1

We operate a SAAS business, and we have hundreds of processes which can roam from server to server. They are .net processes which can be created (started) on any one of a bank of machines, run for a period of time (typically weeks), and then be migrated to another machine.

These processes have many different time-series outputs (which are broadcast using RabbitMQ) and we have our own bespoke system for monitoring the application processes.

We have a variety of monitoring tools (for example LogicMonitor) but we're starting using Zabbix for server monitoring.

It makes sense to me that we put all time-series data from all sources (switches, servers, hosts, VM's, applications) into one place because then we can compare the server wide data (for example CPU load, memory load).

I'm considering using Zabbix for this.

I can see that Zabbix supports sending time-series data using the https://www.zabbix.com/documentation/3.0/manual/concepts/sender. So I know I can get data into it.

I'm struggling to understand how to setup Zabbix for this given Zabbix is server centric, with keys for each time-series data. But, I expect this is a common scenario but I'm new to Zabbix.

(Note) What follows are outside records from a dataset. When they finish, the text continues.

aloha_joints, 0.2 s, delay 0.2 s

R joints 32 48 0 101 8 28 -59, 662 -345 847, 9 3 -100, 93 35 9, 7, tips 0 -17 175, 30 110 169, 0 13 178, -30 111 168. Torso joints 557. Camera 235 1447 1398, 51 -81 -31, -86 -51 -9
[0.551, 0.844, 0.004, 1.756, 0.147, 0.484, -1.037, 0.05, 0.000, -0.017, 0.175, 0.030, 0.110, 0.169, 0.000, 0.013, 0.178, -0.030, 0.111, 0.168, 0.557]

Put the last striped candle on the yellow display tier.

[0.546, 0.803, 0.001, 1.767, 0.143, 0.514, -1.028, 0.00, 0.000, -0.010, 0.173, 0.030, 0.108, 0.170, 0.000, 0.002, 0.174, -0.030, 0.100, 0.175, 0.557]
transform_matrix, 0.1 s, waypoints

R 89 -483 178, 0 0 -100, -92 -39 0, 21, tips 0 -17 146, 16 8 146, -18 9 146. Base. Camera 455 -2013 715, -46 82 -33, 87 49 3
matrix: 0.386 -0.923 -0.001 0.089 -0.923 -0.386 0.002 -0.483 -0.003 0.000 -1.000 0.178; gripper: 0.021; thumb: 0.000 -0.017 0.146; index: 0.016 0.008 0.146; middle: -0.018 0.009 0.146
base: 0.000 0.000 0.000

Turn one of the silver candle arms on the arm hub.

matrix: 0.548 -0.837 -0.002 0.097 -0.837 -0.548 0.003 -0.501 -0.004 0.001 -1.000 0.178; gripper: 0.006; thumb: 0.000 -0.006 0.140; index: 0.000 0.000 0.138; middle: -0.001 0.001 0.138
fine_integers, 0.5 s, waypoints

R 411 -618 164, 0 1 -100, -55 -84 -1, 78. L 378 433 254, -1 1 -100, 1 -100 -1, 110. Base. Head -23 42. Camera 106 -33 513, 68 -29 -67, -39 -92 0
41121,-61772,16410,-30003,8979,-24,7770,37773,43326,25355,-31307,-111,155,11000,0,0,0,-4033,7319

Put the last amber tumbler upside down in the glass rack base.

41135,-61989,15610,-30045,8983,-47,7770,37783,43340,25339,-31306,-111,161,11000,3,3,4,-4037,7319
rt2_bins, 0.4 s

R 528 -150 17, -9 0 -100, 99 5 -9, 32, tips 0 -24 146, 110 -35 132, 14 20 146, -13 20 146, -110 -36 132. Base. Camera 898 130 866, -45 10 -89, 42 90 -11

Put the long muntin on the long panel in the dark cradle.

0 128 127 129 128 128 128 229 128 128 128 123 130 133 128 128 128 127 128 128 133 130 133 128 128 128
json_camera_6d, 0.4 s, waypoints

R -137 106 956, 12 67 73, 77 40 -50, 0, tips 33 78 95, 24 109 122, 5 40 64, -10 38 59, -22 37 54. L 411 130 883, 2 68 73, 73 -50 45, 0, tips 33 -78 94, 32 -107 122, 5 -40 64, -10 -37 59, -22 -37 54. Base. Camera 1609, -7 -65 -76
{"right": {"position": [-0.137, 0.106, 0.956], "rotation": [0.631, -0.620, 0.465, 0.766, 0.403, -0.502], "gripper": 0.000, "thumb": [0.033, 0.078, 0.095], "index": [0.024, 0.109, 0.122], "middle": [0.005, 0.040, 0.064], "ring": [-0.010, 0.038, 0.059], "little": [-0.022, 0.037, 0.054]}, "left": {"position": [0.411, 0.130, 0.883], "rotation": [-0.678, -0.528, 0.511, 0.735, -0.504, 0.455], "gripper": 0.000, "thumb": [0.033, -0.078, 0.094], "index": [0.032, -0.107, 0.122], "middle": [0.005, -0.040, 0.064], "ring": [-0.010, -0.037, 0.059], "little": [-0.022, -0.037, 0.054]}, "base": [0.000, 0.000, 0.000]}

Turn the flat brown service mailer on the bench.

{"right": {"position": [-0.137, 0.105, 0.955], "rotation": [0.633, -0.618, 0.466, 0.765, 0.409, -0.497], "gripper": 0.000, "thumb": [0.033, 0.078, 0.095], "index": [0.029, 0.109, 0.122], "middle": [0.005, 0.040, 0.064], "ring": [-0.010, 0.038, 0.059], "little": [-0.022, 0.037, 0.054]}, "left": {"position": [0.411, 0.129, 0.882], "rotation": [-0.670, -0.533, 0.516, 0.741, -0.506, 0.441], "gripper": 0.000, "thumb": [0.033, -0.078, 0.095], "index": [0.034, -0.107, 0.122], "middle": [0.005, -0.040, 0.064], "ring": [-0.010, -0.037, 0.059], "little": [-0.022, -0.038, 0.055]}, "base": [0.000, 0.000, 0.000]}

I imagine a hierarchy along the following lines:

DataCenter (1 of n)
-> Rack (1 of n)
    keys (eg power used)  
   -> Physical Machine (1 of n) "The hosts"
       keys (eg CPU, Memory, Network Bandwidth)
      -> VM (1 of n) 
          keys (eg CPU, Memory, Network Bandwidth)    
          -> Application
             keys (eg CPU, Memory, Network Bandwidth, Jobs per second etc) 

Is this something Zabbix supports? I thought about perhaps using a naming convention for the host or keys but it feels like I'm doing something wrong.

1 Answers1

2

As you mentioned Zabbix is designed for hosts/servers and keys, so as a first step to model your hierarchy you could create hosts for every VM and then use host groups as needed for datacenters or racks.

Zabbix has no build-in support for clusters or roaming applications. To monitor those I usually create "meta-hosts", basically empty host entries without any agent. Then I use some monitoring script to send zabbix trapper items to that host.

For example: using three VMs app1, app2, app3 with normal system monitoring (CPU, memory), in addition one "meta-host" service1 with my application template. Then having my roaming application send monitoring data with zabbix_sender -z zabbixserver -s service1 -k service.some.stat -o 42 (or the equivalent library call for the programming language).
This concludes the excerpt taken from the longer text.